According to the IMDB, The Chase was released theatrically on 17 February 1966, although it also indicates a different date for its New York premier, which occurred on 19 February. Serendipitously, Lord Love a Duck was released, this again according to the IMDB, on 21 February 1966—four days after The Chase, and while this may lend credence to Wood’s claim that The Chase has pride of place as the “first film” to represent a disturbance in American ideological confidence, the matter of a mere four days is irrelevant. While I haven’t done an extensive analysis, I suspect both films were being shot simultaneously, during the summer of 1965. I do know that The Chase wrapped by mid-August 1965, because I recall reading, in one of the many biographies written about the Fondas, that soon after the film's official wrap, Jane Fonda married Roger Vadim, the wedding occurring on 14 August 1965. I have no definitive filming dates for Lord Love a Duck, but it had to have been filming roughly at the same time as The Chase. The crucial point is, however, that there doesn’t seem to be any possible influence, of the artistic sort, of one film on the other; it’s therefore a matter of thematic convergence rather than direct influence, and that is what is important. I must also mention that both films were based on previously written material, The Chase on an unsuccessful 1952 Broadway play by Horton Foote, while Lord Love a Duck was based on a novel by Al Hine published in 1961.
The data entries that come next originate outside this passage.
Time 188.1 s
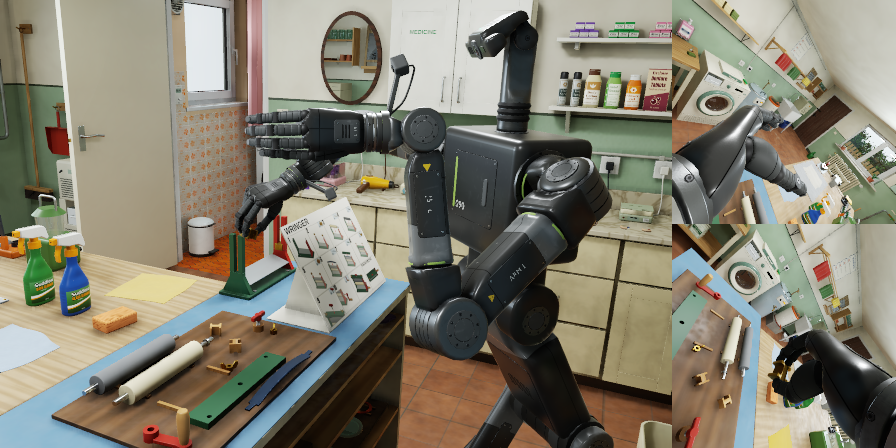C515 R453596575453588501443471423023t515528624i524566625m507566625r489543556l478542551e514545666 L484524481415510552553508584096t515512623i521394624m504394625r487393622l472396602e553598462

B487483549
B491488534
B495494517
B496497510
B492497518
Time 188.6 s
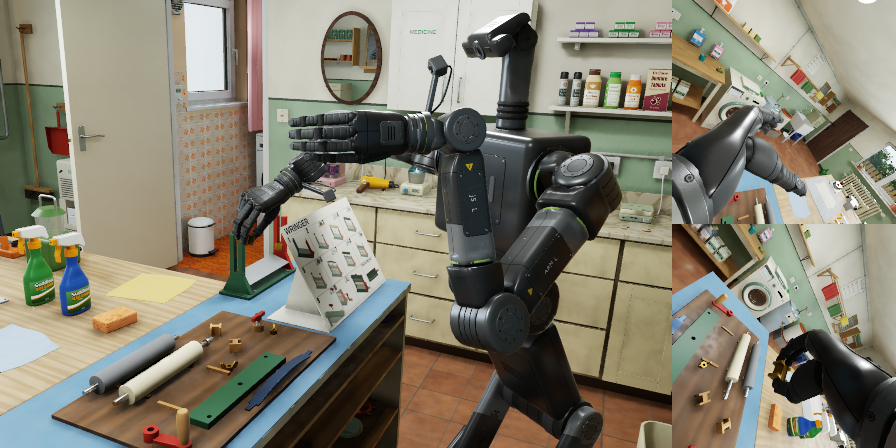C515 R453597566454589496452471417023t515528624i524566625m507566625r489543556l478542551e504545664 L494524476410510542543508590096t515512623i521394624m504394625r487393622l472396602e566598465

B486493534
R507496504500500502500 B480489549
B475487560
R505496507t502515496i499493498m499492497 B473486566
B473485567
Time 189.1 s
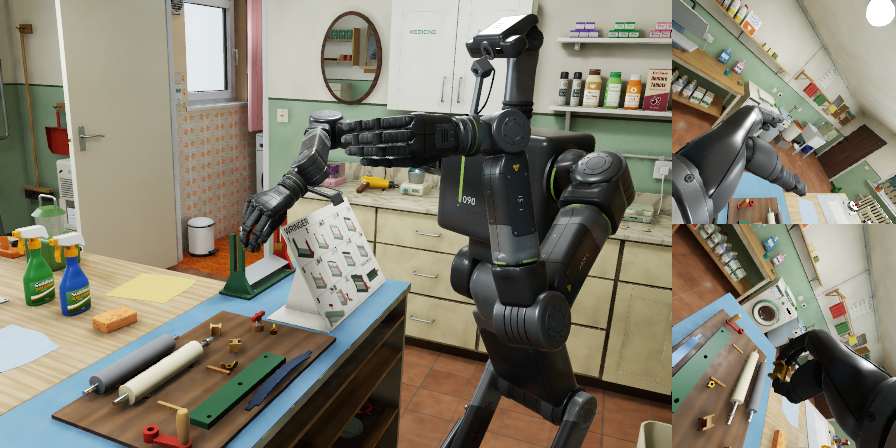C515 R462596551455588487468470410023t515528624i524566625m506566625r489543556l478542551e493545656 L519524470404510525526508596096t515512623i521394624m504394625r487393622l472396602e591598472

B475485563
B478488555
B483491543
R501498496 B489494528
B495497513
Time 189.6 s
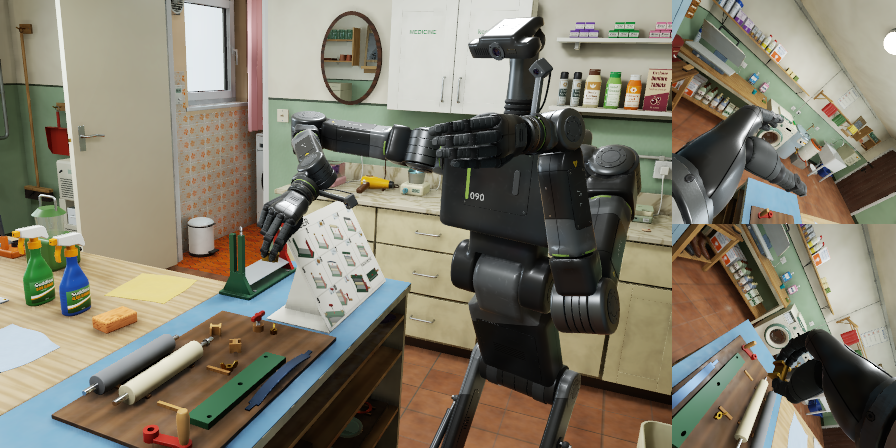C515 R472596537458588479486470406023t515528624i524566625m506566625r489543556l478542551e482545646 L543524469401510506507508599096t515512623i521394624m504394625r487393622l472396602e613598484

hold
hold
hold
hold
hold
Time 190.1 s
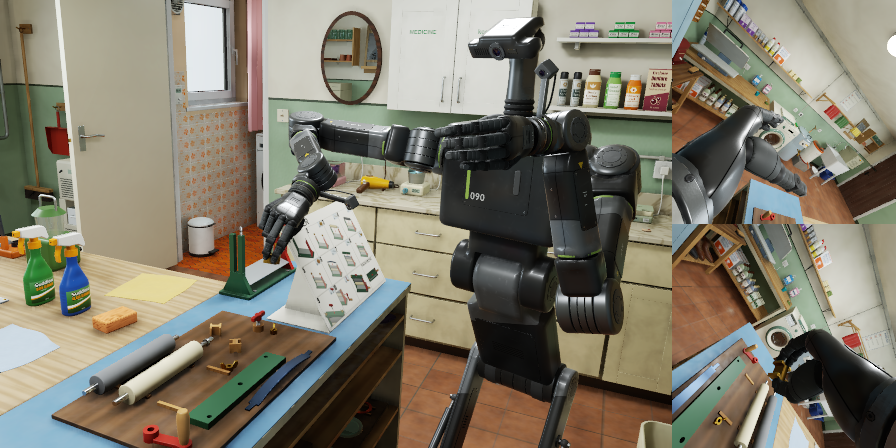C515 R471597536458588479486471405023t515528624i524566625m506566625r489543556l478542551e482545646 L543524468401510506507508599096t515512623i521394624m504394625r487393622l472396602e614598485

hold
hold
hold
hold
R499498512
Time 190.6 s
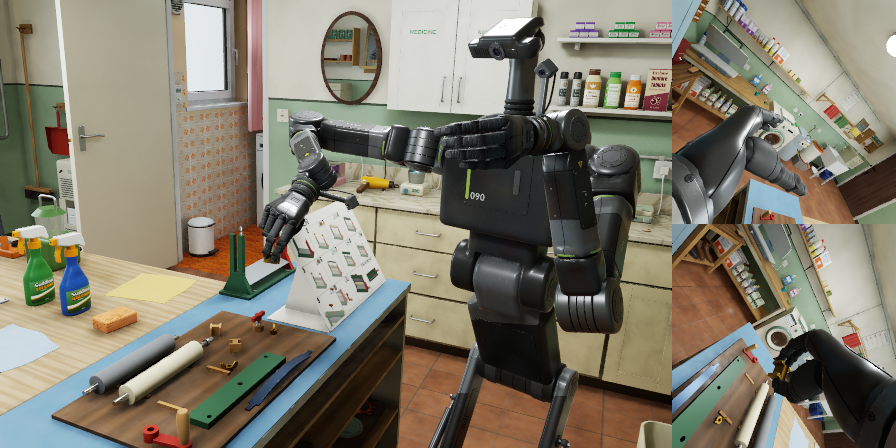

In order to demonstrate how The Chase enacts, in dramatic fashion, the collapse of essential American ideological values, Wood, ingeniously, compares features of Penn’s film with those of John Ford’s Young Mr. Lincoln (1939), a film made roughly 25 years earlier during the pre-World War II days of Hollywood’s so-called “Classical” era. Following E. H. Gombrich, Wood calls these features “schemata,” and they serve to reveal the changed cultural and historical conditions in which each film was made. I make no claim to have invented these schemata—I take them from Robin Wood’s enlightening discussion of The Chase, borrowing them from him in order to reveal the ideological collapse Lord Love a Duck dramatically enacts in a similar fashion. Relevant pages in Wood’s book are pp. 20-23. Note that these pages refer to the 1986 edition of Hollywood From Vietnam to Reagan. The book was later revised, updated, and reissued, but I have not had the opportunity to read the revised edition.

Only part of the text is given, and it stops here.